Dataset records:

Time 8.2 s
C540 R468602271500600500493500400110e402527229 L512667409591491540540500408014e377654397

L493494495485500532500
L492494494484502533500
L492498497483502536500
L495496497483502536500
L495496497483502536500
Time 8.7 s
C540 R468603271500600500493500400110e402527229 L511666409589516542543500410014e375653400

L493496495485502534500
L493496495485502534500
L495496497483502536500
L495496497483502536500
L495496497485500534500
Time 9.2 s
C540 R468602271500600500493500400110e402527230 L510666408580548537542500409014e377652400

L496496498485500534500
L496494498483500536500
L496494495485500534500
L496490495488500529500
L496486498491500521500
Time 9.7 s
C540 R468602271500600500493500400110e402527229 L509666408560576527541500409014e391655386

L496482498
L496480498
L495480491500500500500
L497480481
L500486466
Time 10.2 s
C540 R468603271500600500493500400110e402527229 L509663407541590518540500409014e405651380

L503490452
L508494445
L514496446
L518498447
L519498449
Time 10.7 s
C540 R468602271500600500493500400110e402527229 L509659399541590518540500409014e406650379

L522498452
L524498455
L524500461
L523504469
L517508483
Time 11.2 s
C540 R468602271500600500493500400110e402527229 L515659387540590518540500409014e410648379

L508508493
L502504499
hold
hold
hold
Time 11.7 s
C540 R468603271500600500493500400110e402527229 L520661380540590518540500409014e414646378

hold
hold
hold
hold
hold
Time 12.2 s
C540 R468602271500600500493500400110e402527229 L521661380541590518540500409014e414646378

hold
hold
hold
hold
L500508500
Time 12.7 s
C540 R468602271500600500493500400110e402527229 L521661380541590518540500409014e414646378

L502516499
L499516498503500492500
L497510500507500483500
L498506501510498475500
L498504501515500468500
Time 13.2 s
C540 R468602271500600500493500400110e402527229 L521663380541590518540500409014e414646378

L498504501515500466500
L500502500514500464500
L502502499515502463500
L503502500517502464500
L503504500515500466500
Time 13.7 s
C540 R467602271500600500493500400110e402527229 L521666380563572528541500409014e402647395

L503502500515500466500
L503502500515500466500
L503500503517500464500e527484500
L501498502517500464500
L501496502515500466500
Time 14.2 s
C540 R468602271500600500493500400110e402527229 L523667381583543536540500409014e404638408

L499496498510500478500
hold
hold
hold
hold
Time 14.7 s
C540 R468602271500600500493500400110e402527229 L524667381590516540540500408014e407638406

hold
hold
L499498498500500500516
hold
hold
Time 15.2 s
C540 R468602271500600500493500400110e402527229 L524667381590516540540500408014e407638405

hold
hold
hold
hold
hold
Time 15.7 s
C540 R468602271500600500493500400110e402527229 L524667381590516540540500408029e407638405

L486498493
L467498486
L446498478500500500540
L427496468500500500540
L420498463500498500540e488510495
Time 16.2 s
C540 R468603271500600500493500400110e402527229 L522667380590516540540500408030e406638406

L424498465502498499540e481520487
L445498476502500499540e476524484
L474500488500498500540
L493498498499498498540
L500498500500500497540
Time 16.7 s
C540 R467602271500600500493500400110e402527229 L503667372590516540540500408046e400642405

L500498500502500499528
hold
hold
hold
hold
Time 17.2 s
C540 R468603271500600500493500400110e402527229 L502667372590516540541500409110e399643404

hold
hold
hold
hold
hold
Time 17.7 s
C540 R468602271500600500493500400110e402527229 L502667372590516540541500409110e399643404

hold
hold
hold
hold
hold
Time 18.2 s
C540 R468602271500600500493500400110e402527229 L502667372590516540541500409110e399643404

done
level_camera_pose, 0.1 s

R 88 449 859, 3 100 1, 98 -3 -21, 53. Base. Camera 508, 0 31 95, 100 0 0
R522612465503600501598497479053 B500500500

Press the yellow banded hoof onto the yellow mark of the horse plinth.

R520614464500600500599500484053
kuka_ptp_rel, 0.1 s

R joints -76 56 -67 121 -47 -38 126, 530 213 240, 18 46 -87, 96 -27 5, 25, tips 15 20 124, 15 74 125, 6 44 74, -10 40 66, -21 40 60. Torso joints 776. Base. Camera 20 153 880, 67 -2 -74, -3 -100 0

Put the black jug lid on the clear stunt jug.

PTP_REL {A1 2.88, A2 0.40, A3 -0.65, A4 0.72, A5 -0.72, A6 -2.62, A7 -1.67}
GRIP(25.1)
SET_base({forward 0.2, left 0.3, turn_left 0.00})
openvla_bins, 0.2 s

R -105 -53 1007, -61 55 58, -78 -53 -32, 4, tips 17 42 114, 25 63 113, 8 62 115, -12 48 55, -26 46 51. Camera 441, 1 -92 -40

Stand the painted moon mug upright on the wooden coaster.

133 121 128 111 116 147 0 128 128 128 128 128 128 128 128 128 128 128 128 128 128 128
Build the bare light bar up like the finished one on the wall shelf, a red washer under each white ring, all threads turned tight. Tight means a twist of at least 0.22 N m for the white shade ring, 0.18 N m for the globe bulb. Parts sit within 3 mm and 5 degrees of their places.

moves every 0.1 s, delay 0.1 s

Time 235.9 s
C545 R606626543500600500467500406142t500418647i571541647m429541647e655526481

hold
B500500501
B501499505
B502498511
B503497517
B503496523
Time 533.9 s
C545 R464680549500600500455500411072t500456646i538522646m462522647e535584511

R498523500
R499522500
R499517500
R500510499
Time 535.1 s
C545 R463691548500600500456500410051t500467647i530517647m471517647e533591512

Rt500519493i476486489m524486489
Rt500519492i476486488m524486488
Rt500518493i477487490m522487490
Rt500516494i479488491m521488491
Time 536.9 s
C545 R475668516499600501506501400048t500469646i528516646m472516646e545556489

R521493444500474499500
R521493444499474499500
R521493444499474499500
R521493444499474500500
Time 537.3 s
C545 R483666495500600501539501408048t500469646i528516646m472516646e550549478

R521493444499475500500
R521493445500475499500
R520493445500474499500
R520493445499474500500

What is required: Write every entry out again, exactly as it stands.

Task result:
Time 8.2 s
C540 R468602271500600500493500400110e402527229 L512667409591491540540500408014e377654397

L493494495485500532500
L492494494484502533500
L492498497483502536500
L495496497483502536500
L495496497483502536500
Time 8.7 s
C540 R468603271500600500493500400110e402527229 L511666409589516542543500410014e375653400

L493496495485502534500
L493496495485502534500
L495496497483502536500
L495496497483502536500
L495496497485500534500
Time 9.2 s
C540 R468602271500600500493500400110e402527230 L510666408580548537542500409014e377652400

L496496498485500534500
L496494498483500536500
L496494495485500534500
L496490495488500529500
L496486498491500521500
Time 9.7 s
C540 R468602271500600500493500400110e402527229 L509666408560576527541500409014e391655386

L496482498
L496480498
L495480491500500500500
L497480481
L500486466
Time 10.2 s
C540 R468603271500600500493500400110e402527229 L509663407541590518540500409014e405651380

L503490452
L508494445
L514496446
L518498447
L519498449
Time 10.7 s
C540 R468602271500600500493500400110e402527229 L509659399541590518540500409014e406650379

L522498452
L524498455
L524500461
L523504469
L517508483
Time 11.2 s
C540 R468602271500600500493500400110e402527229 L515659387540590518540500409014e410648379

L508508493
L502504499
hold
hold
hold
Time 11.7 s
C540 R468603271500600500493500400110e402527229 L520661380540590518540500409014e414646378

hold
hold
hold
hold
hold
Time 12.2 s
C540 R468602271500600500493500400110e402527229 L521661380541590518540500409014e414646378

hold
hold
hold
hold
L500508500
Time 12.7 s
C540 R468602271500600500493500400110e402527229 L521661380541590518540500409014e414646378

L502516499
L499516498503500492500
L497510500507500483500
L498506501510498475500
L498504501515500468500
Time 13.2 s
C540 R468602271500600500493500400110e402527229 L521663380541590518540500409014e414646378

L498504501515500466500
L500502500514500464500
L502502499515502463500
L503502500517502464500
L503504500515500466500
Time 13.7 s
C540 R467602271500600500493500400110e402527229 L521666380563572528541500409014e402647395

L503502500515500466500
L503502500515500466500
L503500503517500464500e527484500
L501498502517500464500
L501496502515500466500
Time 14.2 s
C540 R468602271500600500493500400110e402527229 L523667381583543536540500409014e404638408

L499496498510500478500
hold
hold
hold
hold
Time 14.7 s
C540 R468602271500600500493500400110e402527229 L524667381590516540540500408014e407638406

hold
hold
L499498498500500500516
hold
hold
Time 15.2 s
C540 R468602271500600500493500400110e402527229 L524667381590516540540500408014e407638405

hold
hold
hold
hold
hold
Time 15.7 s
C540 R468602271500600500493500400110e402527229 L524667381590516540540500408029e407638405

L486498493
L467498486
L446498478500500500540
L427496468500500500540
L420498463500498500540e488510495
Time 16.2 s
C540 R468603271500600500493500400110e402527229 L522667380590516540540500408030e406638406

L424498465502498499540e481520487
L445498476502500499540e476524484
L474500488500498500540
L493498498499498498540
L500498500500500497540
Time 16.7 s
C540 R467602271500600500493500400110e402527229 L503667372590516540540500408046e400642405

L500498500502500499528
hold
hold
hold
hold
Time 17.2 s
C540 R468603271500600500493500400110e402527229 L502667372590516540541500409110e399643404

hold
hold
hold
hold
hold
Time 17.7 s
C540 R468602271500600500493500400110e402527229 L502667372590516540541500409110e399643404

hold
hold
hold
hold
hold
Time 18.2 s
C540 R468602271500600500493500400110e402527229 L502667372590516540541500409110e399643404

done
level_camera_pose, 0.1 s

R 88 449 859, 3 100 1, 98 -3 -21, 53. Base. Camera 508, 0 31 95, 100 0 0
R522612465503600501598497479053 B500500500

Press the yellow banded hoof onto the yellow mark of the horse plinth.

R520614464500600500599500484053
kuka_ptp_rel, 0.1 s

R joints -76 56 -67 121 -47 -38 126, 530 213 240, 18 46 -87, 96 -27 5, 25, tips 15 20 124, 15 74 125, 6 44 74, -10 40 66, -21 40 60. Torso joints 776. Base. Camera 20 153 880, 67 -2 -74, -3 -100 0

Put the black jug lid on the clear stunt jug.

PTP_REL {A1 2.88, A2 0.40, A3 -0.65, A4 0.72, A5 -0.72, A6 -2.62, A7 -1.67}
GRIP(25.1)
SET_base({forward 0.2, left 0.3, turn_left 0.00})
openvla_bins, 0.2 s

R -105 -53 1007, -61 55 58, -78 -53 -32, 4, tips 17 42 114, 25 63 113, 8 62 115, -12 48 55, -26 46 51. Camera 441, 1 -92 -40

Stand the painted moon mug upright on the wooden coaster.

133 121 128 111 116 147 0 128 128 128 128 128 128 128 128 128 128 128 128 128 128 128
Build the bare light bar up like the finished one on the wall shelf, a red washer under each white ring, all threads turned tight. Tight means a twist of at least 0.22 N m for the white shade ring, 0.18 N m for the globe bulb. Parts sit within 3 mm and 5 degrees of their places.

moves every 0.1 s, delay 0.1 s

Time 235.9 s
C545 R606626543500600500467500406142t500418647i571541647m429541647e655526481

hold
B500500501
B501499505
B502498511
B503497517
B503496523
Time 533.9 s
C545 R464680549500600500455500411072t500456646i538522646m462522647e535584511

R498523500
R499522500
R499517500
R500510499
Time 535.1 s
C545 R463691548500600500456500410051t500467647i530517647m471517647e533591512

Rt500519493i476486489m524486489
Rt500519492i476486488m524486488
Rt500518493i477487490m522487490
Rt500516494i479488491m521488491
Time 536.9 s
C545 R475668516499600501506501400048t500469646i528516646m472516646e545556489

R521493444500474499500
R521493444499474499500
R521493444499474499500
R521493444499474500500
Time 537.3 s
C545 R483666495500600501539501408048t500469646i528516646m472516646e550549478

R521493444499475500500
R521493445500475499500
R520493445500474499500
R520493445499474500500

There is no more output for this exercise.